Hey ya'll. First, I want to apologize for not getting a picture of the patriotic bedazzled Crocs. Ma took the Hee-Haw County Weekly and fled to her bedroom with it right after I got home. Gawd forbid someone's meth lab get raided and she not be the first to know about it. Just imagine red and blue Crocs with little flag shaped button thingies glued all over them.
Speaking of Ma, she was full of piss and vinegar last night, positively giddy with gossip from her former inlaws. Apparently my dear old dad's much younger wife, whom he left Ma for 29 years ago and I had the pleasure *cough* of meeting at Mamaw's funeral, done went and divorced his skanky hind end and took everything he owned.
What comes around...
I laughed too until it dawned on me that his losing everything in the divorce had probably just erased any sliver of a chance I'd ever had of getting any inheritance.
Okay, there wasn't much of a chance, but there was a tiny one, guilt money if nothing else.
Now I worry that he'll decide to move back here, but I'll deal with that when and if the time comes.

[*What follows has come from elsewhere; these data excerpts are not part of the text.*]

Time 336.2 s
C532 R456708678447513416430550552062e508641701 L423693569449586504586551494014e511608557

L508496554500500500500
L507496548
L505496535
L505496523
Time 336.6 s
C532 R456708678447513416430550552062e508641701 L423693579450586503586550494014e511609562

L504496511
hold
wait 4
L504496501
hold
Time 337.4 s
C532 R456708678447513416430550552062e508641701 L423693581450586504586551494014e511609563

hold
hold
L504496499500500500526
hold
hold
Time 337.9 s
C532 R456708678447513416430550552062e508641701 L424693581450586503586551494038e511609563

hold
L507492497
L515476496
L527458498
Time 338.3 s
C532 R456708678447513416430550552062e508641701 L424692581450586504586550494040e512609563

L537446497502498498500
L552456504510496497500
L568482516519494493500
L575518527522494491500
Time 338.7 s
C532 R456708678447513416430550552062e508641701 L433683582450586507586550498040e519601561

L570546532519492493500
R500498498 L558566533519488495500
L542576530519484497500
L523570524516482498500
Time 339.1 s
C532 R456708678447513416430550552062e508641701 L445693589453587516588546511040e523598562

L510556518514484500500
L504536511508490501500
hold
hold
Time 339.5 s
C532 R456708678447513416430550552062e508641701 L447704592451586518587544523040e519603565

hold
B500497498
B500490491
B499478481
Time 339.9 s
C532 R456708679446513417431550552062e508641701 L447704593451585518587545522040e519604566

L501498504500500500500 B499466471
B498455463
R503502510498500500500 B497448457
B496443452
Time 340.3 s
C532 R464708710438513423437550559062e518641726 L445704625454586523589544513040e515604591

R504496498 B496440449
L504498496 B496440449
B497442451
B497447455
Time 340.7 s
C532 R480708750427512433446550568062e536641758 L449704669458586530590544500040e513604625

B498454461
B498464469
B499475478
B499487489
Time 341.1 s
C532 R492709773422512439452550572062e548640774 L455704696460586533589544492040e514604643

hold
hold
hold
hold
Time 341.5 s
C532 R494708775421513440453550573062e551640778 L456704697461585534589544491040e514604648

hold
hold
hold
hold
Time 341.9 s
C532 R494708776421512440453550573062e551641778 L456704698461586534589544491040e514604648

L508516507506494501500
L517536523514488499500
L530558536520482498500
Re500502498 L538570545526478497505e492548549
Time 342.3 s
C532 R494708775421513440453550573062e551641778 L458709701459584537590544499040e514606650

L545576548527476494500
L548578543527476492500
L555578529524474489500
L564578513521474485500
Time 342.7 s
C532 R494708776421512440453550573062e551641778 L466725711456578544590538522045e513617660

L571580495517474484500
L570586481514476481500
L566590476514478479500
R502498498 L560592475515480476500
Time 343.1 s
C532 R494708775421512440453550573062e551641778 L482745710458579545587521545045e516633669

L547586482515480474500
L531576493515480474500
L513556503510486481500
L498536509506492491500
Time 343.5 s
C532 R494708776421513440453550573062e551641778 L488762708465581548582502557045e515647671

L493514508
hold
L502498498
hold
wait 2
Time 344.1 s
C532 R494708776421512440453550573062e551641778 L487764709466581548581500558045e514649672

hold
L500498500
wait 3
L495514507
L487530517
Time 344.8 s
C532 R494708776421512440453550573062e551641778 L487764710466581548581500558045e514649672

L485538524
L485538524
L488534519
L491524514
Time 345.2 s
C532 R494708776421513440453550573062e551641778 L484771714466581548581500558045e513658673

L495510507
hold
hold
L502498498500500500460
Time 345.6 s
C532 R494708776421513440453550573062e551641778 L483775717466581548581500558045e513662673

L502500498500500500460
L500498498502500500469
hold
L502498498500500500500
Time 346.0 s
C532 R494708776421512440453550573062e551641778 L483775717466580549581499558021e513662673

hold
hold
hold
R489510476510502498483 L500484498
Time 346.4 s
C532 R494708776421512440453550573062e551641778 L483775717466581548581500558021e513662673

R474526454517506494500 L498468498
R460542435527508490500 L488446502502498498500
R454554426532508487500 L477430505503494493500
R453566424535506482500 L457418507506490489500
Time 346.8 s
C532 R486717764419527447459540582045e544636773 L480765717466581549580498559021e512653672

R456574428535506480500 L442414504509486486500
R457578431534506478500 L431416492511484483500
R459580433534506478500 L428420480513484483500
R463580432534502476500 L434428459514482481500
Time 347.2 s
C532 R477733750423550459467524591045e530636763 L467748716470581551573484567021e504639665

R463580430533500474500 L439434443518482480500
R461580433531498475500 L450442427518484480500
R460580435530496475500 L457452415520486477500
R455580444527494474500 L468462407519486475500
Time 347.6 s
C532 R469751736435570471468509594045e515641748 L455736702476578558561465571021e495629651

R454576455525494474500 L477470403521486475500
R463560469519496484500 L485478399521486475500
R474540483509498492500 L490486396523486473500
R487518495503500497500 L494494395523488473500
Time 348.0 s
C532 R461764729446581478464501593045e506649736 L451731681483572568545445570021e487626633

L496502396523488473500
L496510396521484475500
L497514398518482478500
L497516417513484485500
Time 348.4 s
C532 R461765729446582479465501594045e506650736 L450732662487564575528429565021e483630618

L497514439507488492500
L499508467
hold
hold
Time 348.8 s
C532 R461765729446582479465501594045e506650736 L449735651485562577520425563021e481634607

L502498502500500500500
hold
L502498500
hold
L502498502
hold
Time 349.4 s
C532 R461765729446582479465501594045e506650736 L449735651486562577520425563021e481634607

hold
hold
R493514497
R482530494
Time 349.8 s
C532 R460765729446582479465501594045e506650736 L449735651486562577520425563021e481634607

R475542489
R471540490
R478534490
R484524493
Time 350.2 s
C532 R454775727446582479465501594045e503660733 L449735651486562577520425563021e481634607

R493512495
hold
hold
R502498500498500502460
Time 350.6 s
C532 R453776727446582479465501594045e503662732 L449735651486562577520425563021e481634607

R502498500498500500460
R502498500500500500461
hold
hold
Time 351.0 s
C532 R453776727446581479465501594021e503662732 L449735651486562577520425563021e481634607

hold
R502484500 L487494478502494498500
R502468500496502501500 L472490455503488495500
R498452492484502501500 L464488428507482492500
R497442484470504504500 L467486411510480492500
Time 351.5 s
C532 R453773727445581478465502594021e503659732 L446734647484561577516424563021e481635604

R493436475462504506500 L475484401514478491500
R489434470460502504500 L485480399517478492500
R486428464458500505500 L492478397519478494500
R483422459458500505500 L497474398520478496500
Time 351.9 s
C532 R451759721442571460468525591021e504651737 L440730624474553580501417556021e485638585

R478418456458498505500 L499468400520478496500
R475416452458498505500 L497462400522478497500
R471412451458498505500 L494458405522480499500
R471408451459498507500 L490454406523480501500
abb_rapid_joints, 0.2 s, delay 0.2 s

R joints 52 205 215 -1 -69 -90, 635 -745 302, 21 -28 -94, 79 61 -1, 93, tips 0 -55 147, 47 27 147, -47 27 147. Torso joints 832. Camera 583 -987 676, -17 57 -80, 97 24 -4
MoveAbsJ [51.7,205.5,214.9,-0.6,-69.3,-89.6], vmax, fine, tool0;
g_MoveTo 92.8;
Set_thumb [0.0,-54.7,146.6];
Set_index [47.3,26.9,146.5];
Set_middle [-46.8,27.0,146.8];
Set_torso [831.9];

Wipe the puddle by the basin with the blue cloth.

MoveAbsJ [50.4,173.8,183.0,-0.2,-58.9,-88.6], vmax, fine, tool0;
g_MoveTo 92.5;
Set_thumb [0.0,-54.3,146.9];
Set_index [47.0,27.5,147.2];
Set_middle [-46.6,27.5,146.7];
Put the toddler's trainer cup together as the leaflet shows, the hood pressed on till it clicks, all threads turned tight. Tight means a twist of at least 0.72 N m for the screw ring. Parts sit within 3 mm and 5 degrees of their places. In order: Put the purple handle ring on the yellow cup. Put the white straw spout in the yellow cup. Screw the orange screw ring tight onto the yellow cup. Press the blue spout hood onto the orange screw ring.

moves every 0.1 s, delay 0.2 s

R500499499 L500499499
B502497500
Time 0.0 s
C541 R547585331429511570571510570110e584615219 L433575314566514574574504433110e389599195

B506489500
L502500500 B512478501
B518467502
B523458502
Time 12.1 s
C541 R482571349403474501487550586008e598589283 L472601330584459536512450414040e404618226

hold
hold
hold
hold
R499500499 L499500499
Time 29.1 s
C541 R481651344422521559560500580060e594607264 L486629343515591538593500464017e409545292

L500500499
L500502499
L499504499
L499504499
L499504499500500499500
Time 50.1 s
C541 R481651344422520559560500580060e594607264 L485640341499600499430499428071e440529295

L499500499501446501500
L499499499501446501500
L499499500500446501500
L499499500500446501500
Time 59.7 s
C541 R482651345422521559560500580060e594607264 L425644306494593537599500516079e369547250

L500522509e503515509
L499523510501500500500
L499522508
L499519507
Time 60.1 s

Anywho, that wasn't the only thing that had Ma all wound up last night. Apparently she and Aunt Moses got their hands on a can of Fix-a-Flat and between the two of them, managed to get the hippy van mobile again. They took off on a madcap tour of Frog Pond Holler (at a whopping 20mph, I'm sure) only to end up running out of gas (nearly) in front of the Grab n' Go (and go and go) within sight of the house. They were able to get it cranked long enough to limp and lurch to the fillin' station, where they pooled their quarters to get enough gas to make it back home.
Have mercy.
Here at the Asylum, things are getting a little touchy. I predict another major meltdown within a couple of weeks. Bubbles keeps trying to instigate, I keep sitting at my desk muttering "I will not engage.. must not engage." There's a part of me that wants jump up from here and bitch slap her ignant hiney clear down to the river, but I refuse to react. I just smile and say, "Bless your heart."
Thelma and Louise are absolutely beside themselves because they've been assigned the lowly task of bagging up bolt kits. Management rolled the bolt cart in to their office, saying they seemed to have plenty of time to sit and yack, they may as well be productive while they do it.
Somehow this is mine and Lulu's fault. For reasons unknown, we've become extremely unpopular since it happened.
Ah well, at least it's exciting around here.
8 comments:
Yeah, you actually WORK and it makes the others look bad....Sheesh..shame on you! LOL!!!
As for your mom...well...what can I say. Two year olds, teenagers and old folk are all the same in some ways! Personally, I can't wait to be 80 and be the crazy cat lady or whatever. I'll say and do as I please and people will roll their eyes and say, "Oh well, she's OLD you know!"
Oh Ma and Aunt Moses! Bless their hearts!!
the two of them have spunk don't they?
and as Mr. Grant told Mary - "I hate spunk"
You have your hands full ... have mercy indeed.
Don't 'cha just love it when the "what goes around, comes around" things happen though? My ex has been married three times, since we divorced 28 years ago and now, apparently he is considering marriage to wife #5. When he called on Christmas Day to tell the kids this news, I asked him what possessed him to give this another shot or if he'd perchance gone completely whacko again! I don't think he appreciated my somewhat negative view.
A question ... have you ever been tempted to give Bubbles a link to this blog?
Don't you think she'd be absolutely mortified to discover that not only do you describe every delicious boneheaded thing she says and does but that we ALL think she's a complete moron that needs a good slapping?
I'm not sure I could withstand the temptation if it were me!
Hmm, on second thought she's so nutty she'd probably take it as a compliment. Nevermind.
I hate to be piggy and double comment but honeysuckle rose got me to thinking ...
what if, in a parallel universe, Bubbles has a blog of her own!?
There are times when nothing beats an ex for entertainment value.
Then there are our aging parents. At least she didn't call to have you come bail her out.
DG
You can always say, "aren't you just precious?" as an alternate to "bless your heart". Cuz you know it means the same thing (die, bitch, die!)
How DO you get away with writing all this - nobody at work knows? Or wouldn't Bubbles and Thelma know how to use the interwebs?